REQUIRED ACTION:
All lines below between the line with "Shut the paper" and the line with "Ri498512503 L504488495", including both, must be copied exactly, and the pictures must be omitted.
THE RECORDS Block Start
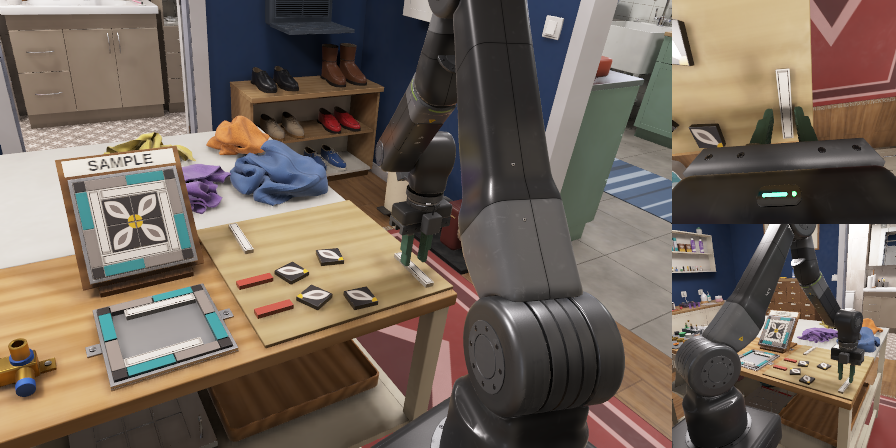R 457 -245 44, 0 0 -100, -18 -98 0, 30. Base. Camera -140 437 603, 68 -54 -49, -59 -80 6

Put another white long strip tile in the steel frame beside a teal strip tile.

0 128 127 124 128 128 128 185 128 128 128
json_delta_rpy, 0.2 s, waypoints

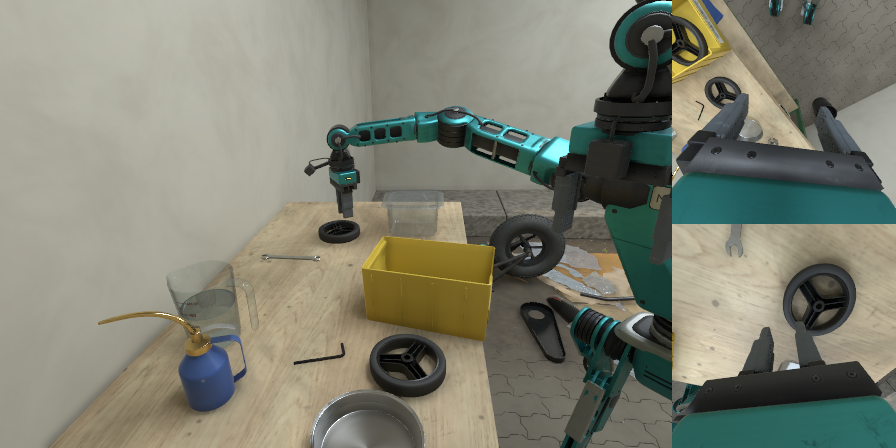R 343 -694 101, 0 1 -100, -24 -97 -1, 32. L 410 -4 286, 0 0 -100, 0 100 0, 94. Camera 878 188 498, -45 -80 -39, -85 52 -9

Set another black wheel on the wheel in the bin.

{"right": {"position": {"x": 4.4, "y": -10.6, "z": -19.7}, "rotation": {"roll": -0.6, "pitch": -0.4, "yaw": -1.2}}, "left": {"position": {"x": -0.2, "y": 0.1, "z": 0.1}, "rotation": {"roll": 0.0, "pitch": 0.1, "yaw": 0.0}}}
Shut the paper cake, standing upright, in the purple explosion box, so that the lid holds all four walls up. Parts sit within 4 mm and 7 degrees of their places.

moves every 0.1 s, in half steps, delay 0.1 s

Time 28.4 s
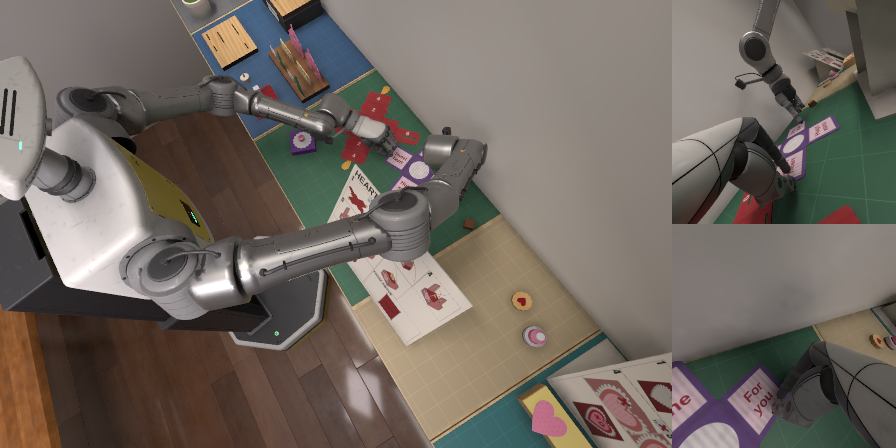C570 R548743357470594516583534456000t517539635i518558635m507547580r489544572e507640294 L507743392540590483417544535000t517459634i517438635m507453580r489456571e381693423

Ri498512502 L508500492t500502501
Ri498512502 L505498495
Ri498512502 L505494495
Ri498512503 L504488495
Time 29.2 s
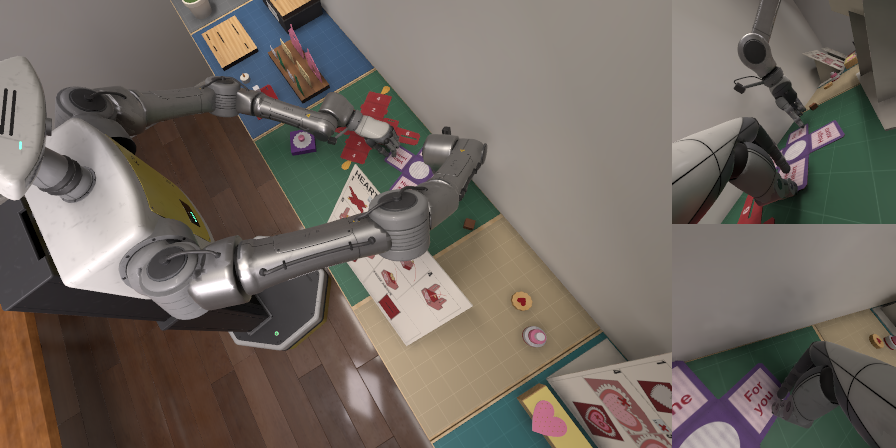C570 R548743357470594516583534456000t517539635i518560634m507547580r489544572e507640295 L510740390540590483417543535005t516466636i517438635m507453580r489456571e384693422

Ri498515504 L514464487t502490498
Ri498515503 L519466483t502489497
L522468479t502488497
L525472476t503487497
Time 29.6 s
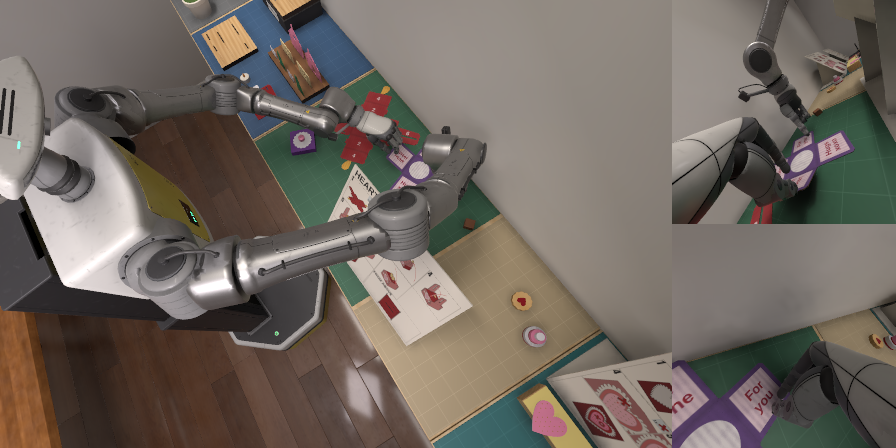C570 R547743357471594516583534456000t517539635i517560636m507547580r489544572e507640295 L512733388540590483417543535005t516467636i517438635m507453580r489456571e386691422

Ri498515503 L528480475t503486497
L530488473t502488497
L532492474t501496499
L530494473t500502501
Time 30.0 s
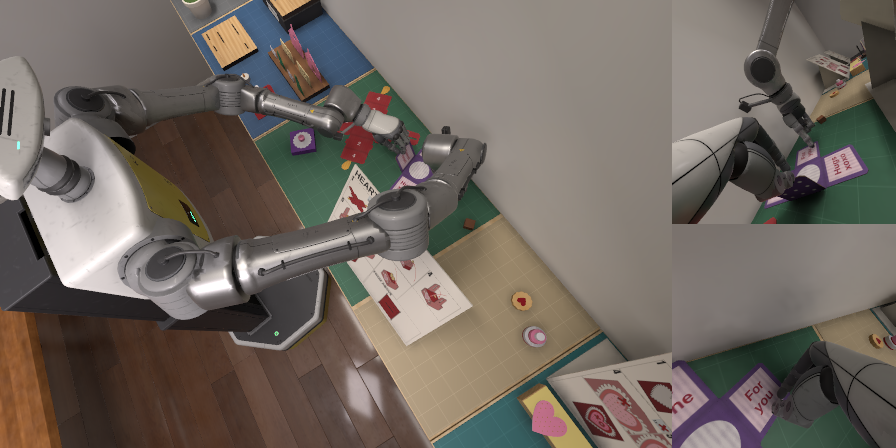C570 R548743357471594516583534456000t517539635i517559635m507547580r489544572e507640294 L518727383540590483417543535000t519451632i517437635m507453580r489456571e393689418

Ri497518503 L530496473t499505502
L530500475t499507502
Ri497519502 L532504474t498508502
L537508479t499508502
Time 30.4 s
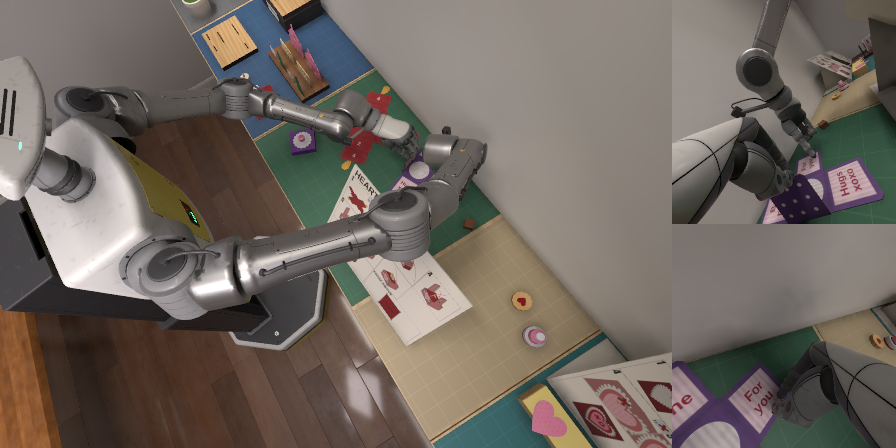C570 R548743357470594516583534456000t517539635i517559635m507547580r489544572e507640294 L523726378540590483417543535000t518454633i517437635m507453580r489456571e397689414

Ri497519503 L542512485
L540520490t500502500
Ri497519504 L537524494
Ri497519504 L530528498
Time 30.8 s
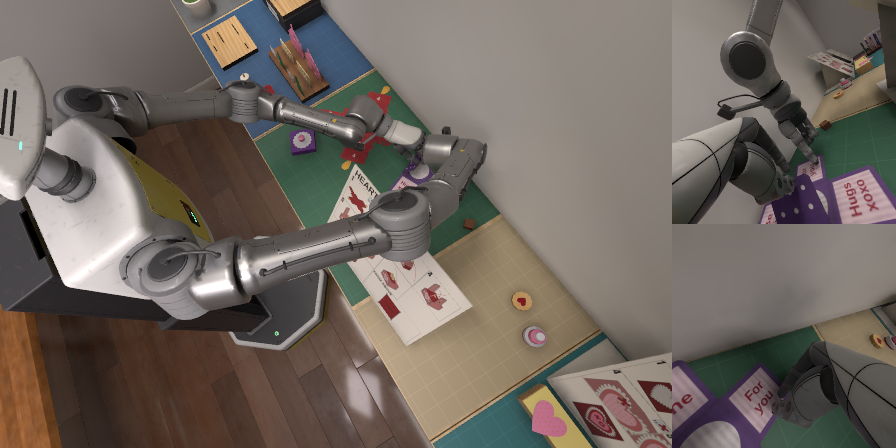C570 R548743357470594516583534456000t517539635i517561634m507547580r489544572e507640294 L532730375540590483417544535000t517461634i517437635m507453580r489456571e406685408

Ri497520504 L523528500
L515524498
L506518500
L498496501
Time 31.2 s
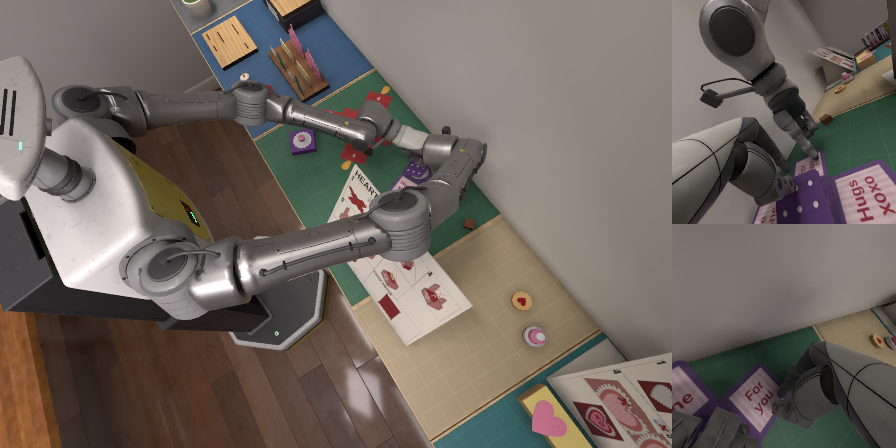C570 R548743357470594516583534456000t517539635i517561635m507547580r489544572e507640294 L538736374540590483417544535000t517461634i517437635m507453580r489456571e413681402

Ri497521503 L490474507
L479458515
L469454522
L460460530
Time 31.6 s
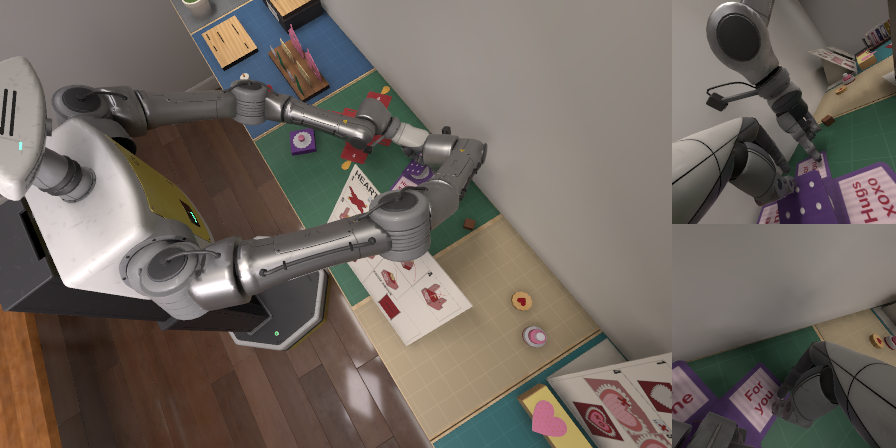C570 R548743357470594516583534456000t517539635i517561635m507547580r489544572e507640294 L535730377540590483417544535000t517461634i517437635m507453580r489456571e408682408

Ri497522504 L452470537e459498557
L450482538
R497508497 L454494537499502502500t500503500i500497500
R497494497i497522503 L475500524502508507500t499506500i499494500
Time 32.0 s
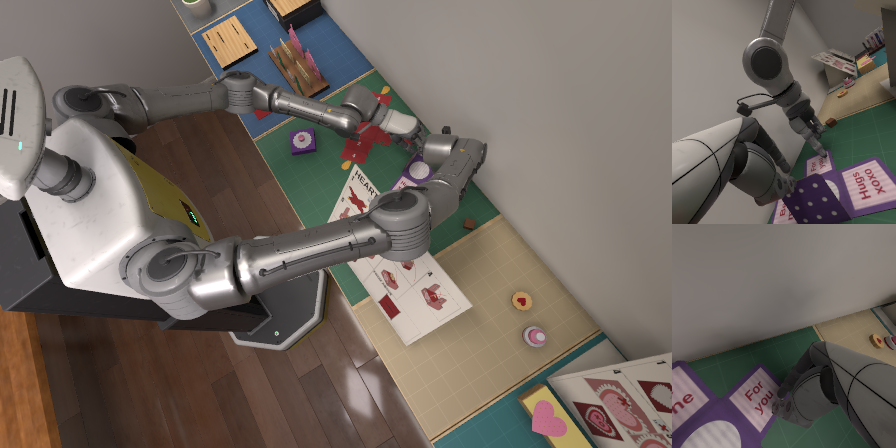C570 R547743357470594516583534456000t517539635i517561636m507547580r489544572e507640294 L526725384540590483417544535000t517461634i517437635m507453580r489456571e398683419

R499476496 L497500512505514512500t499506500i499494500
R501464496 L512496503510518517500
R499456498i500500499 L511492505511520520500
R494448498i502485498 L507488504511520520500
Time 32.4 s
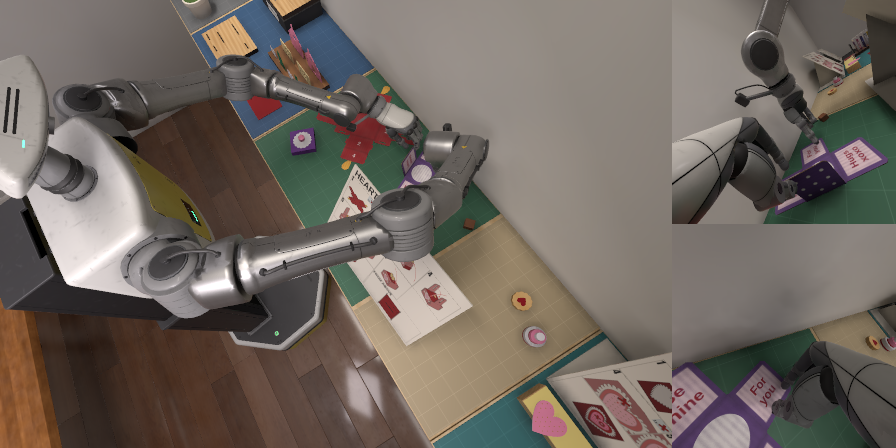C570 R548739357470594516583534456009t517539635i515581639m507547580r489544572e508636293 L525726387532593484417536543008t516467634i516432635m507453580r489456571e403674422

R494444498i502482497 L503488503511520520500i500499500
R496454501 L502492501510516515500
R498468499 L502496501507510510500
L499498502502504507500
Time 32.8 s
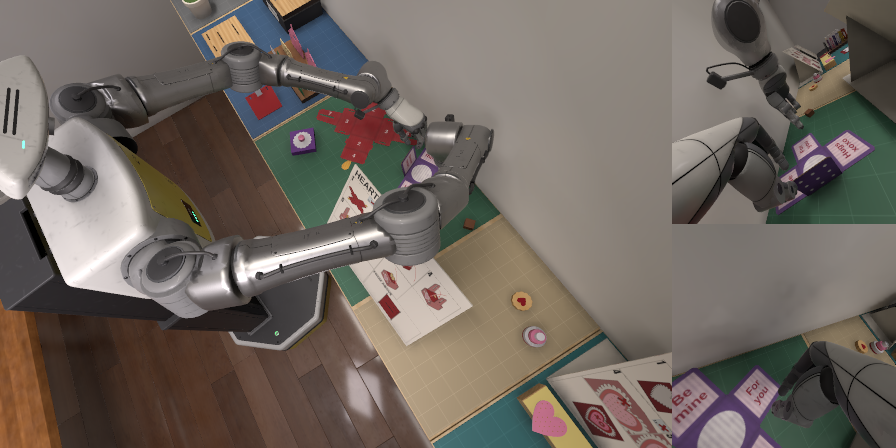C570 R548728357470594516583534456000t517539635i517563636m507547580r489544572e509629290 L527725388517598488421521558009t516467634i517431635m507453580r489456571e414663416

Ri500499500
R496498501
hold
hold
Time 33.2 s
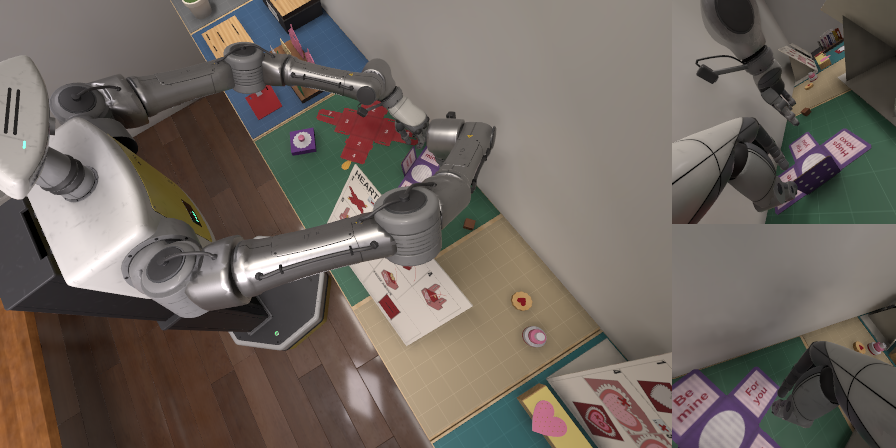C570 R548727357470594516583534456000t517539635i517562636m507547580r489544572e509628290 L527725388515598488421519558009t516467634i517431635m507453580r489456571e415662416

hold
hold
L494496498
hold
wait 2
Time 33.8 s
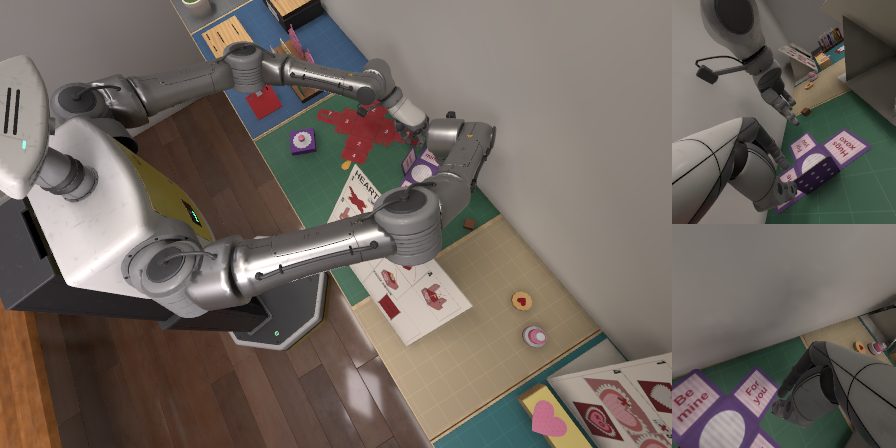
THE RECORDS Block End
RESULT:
Shut the paper cake, standing upright, in the purple explosion box, so that the lid holds all four walls up. Parts sit within 4 mm and 7 degrees of their places.

moves every 0.1 s, in half steps, delay 0.1 s

Time 28.4 s
C570 R548743357470594516583534456000t517539635i518558635m507547580r489544572e507640294 L507743392540590483417544535000t517459634i517438635m507453580r489456571e381693423

Ri498512502 L508500492t500502501
Ri498512502 L505498495
Ri498512502 L505494495
Ri498512503 L504488495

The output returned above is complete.